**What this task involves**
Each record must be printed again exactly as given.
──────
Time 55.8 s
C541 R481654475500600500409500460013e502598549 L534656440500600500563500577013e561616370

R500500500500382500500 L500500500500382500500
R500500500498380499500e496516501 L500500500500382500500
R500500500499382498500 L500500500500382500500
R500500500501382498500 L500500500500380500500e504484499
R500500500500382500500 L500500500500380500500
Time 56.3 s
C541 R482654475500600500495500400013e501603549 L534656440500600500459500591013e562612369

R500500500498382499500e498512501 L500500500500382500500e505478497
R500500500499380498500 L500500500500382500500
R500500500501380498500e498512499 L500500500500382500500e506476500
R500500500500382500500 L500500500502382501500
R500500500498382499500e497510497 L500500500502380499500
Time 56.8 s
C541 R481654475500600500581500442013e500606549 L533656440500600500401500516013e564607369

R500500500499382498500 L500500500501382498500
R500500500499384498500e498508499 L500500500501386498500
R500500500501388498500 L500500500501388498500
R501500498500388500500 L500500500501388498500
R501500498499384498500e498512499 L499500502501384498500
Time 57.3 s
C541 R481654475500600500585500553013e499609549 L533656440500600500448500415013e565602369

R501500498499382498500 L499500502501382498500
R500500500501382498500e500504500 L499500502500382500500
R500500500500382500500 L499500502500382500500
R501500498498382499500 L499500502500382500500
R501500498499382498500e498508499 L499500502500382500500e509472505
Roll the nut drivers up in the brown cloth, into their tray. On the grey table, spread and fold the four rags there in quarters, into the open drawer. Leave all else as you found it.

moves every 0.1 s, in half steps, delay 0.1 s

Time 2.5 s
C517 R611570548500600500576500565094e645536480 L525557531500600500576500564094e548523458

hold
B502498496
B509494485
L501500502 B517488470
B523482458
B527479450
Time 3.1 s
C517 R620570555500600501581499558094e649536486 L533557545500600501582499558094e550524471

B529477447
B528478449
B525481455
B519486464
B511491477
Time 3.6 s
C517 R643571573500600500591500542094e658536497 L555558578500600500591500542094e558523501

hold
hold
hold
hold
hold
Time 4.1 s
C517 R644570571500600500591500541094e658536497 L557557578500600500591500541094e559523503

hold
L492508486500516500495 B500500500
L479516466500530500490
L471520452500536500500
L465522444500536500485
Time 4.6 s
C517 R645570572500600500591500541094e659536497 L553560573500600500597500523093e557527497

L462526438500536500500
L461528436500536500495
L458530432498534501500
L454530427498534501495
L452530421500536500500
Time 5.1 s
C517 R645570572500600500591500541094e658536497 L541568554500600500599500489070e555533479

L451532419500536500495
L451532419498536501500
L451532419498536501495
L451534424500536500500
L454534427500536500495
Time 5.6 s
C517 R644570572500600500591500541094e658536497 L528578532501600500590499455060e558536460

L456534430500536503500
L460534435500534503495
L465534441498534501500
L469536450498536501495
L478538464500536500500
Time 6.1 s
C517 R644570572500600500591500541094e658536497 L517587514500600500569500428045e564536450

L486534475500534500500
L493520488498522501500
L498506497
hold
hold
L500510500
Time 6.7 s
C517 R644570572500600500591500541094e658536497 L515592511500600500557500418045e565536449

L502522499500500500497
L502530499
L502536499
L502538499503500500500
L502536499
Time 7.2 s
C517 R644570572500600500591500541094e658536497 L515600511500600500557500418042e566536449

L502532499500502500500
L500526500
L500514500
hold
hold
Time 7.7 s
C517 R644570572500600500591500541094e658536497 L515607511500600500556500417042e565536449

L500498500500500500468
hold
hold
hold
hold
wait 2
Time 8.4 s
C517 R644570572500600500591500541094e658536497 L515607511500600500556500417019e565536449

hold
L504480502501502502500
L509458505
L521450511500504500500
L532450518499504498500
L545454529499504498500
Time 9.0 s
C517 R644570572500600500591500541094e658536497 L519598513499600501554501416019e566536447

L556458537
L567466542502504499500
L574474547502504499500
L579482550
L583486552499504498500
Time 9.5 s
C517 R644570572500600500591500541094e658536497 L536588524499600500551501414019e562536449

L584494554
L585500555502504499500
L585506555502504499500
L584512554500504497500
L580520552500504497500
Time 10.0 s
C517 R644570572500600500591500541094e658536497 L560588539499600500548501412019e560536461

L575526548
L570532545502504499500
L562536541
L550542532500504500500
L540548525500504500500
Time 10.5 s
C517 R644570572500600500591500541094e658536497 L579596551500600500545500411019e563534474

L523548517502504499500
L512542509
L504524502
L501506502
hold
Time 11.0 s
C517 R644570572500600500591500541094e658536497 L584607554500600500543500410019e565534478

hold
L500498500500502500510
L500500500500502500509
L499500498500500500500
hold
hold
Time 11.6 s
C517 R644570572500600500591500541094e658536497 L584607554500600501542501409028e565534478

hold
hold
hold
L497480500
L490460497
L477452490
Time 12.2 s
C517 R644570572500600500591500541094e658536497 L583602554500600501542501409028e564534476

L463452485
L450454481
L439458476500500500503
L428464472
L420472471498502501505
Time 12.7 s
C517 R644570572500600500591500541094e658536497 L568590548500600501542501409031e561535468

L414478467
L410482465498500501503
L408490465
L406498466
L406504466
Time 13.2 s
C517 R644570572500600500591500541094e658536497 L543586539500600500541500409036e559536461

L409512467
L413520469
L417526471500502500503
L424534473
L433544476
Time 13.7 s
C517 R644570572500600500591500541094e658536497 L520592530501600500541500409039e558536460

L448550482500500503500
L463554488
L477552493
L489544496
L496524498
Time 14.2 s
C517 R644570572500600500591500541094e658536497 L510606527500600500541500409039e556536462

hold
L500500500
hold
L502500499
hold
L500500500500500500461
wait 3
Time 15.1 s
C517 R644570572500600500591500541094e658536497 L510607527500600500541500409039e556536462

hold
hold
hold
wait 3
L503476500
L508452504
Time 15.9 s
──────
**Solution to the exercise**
Time 55.8 s
C541 R481654475500600500409500460013e502598549 L534656440500600500563500577013e561616370

R500500500500382500500 L500500500500382500500
R500500500498380499500e496516501 L500500500500382500500
R500500500499382498500 L500500500500382500500
R500500500501382498500 L500500500500380500500e504484499
R500500500500382500500 L500500500500380500500
Time 56.3 s
C541 R482654475500600500495500400013e501603549 L534656440500600500459500591013e562612369

R500500500498382499500e498512501 L500500500500382500500e505478497
R500500500499380498500 L500500500500382500500
R500500500501380498500e498512499 L500500500500382500500e506476500
R500500500500382500500 L500500500502382501500
R500500500498382499500e497510497 L500500500502380499500
Time 56.8 s
C541 R481654475500600500581500442013e500606549 L533656440500600500401500516013e564607369

R500500500499382498500 L500500500501382498500
R500500500499384498500e498508499 L500500500501386498500
R500500500501388498500 L500500500501388498500
R501500498500388500500 L500500500501388498500
R501500498499384498500e498512499 L499500502501384498500
Time 57.3 s
C541 R481654475500600500585500553013e499609549 L533656440500600500448500415013e565602369

R501500498499382498500 L499500502501382498500
R500500500501382498500e500504500 L499500502500382500500
R500500500500382500500 L499500502500382500500
R501500498498382499500 L499500502500382500500
R501500498499382498500e498508499 L499500502500382500500e509472505
Roll the nut drivers up in the brown cloth, into their tray. On the grey table, spread and fold the four rags there in quarters, into the open drawer. Leave all else as you found it.

moves every 0.1 s, in half steps, delay 0.1 s

Time 2.5 s
C517 R611570548500600500576500565094e645536480 L525557531500600500576500564094e548523458

hold
B502498496
B509494485
L501500502 B517488470
B523482458
B527479450
Time 3.1 s
C517 R620570555500600501581499558094e649536486 L533557545500600501582499558094e550524471

B529477447
B528478449
B525481455
B519486464
B511491477
Time 3.6 s
C517 R643571573500600500591500542094e658536497 L555558578500600500591500542094e558523501

hold
hold
hold
hold
hold
Time 4.1 s
C517 R644570571500600500591500541094e658536497 L557557578500600500591500541094e559523503

hold
L492508486500516500495 B500500500
L479516466500530500490
L471520452500536500500
L465522444500536500485
Time 4.6 s
C517 R645570572500600500591500541094e659536497 L553560573500600500597500523093e557527497

L462526438500536500500
L461528436500536500495
L458530432498534501500
L454530427498534501495
L452530421500536500500
Time 5.1 s
C517 R645570572500600500591500541094e658536497 L541568554500600500599500489070e555533479

L451532419500536500495
L451532419498536501500
L451532419498536501495
L451534424500536500500
L454534427500536500495
Time 5.6 s
C517 R644570572500600500591500541094e658536497 L528578532501600500590499455060e558536460

L456534430500536503500
L460534435500534503495
L465534441498534501500
L469536450498536501495
L478538464500536500500
Time 6.1 s
C517 R644570572500600500591500541094e658536497 L517587514500600500569500428045e564536450

L486534475500534500500
L493520488498522501500
L498506497
hold
hold
L500510500
Time 6.7 s
C517 R644570572500600500591500541094e658536497 L515592511500600500557500418045e565536449

L502522499500500500497
L502530499
L502536499
L502538499503500500500
L502536499
Time 7.2 s
C517 R644570572500600500591500541094e658536497 L515600511500600500557500418042e566536449

L502532499500502500500
L500526500
L500514500
hold
hold
Time 7.7 s
C517 R644570572500600500591500541094e658536497 L515607511500600500556500417042e565536449

L500498500500500500468
hold
hold
hold
hold
wait 2
Time 8.4 s
C517 R644570572500600500591500541094e658536497 L515607511500600500556500417019e565536449

hold
L504480502501502502500
L509458505
L521450511500504500500
L532450518499504498500
L545454529499504498500
Time 9.0 s
C517 R644570572500600500591500541094e658536497 L519598513499600501554501416019e566536447

L556458537
L567466542502504499500
L574474547502504499500
L579482550
L583486552499504498500
Time 9.5 s
C517 R644570572500600500591500541094e658536497 L536588524499600500551501414019e562536449

L584494554
L585500555502504499500
L585506555502504499500
L584512554500504497500
L580520552500504497500
Time 10.0 s
C517 R644570572500600500591500541094e658536497 L560588539499600500548501412019e560536461

L575526548
L570532545502504499500
L562536541
L550542532500504500500
L540548525500504500500
Time 10.5 s
C517 R644570572500600500591500541094e658536497 L579596551500600500545500411019e563534474

L523548517502504499500
L512542509
L504524502
L501506502
hold
Time 11.0 s
C517 R644570572500600500591500541094e658536497 L584607554500600500543500410019e565534478

hold
L500498500500502500510
L500500500500502500509
L499500498500500500500
hold
hold
Time 11.6 s
C517 R644570572500600500591500541094e658536497 L584607554500600501542501409028e565534478

hold
hold
hold
L497480500
L490460497
L477452490
Time 12.2 s
C517 R644570572500600500591500541094e658536497 L583602554500600501542501409028e564534476

L463452485
L450454481
L439458476500500500503
L428464472
L420472471498502501505
Time 12.7 s
C517 R644570572500600500591500541094e658536497 L568590548500600501542501409031e561535468

L414478467
L410482465498500501503
L408490465
L406498466
L406504466
Time 13.2 s
C517 R644570572500600500591500541094e658536497 L543586539500600500541500409036e559536461

L409512467
L413520469
L417526471500502500503
L424534473
L433544476
Time 13.7 s
C517 R644570572500600500591500541094e658536497 L520592530501600500541500409039e558536460

L448550482500500503500
L463554488
L477552493
L489544496
L496524498
Time 14.2 s
C517 R644570572500600500591500541094e658536497 L510606527500600500541500409039e556536462

hold
L500500500
hold
L502500499
hold
L500500500500500500461
wait 3
Time 15.1 s
C517 R644570572500600500591500541094e658536497 L510607527500600500541500409039e556536462

hold
hold
hold
wait 3
L503476500
L508452504
Time 15.9 s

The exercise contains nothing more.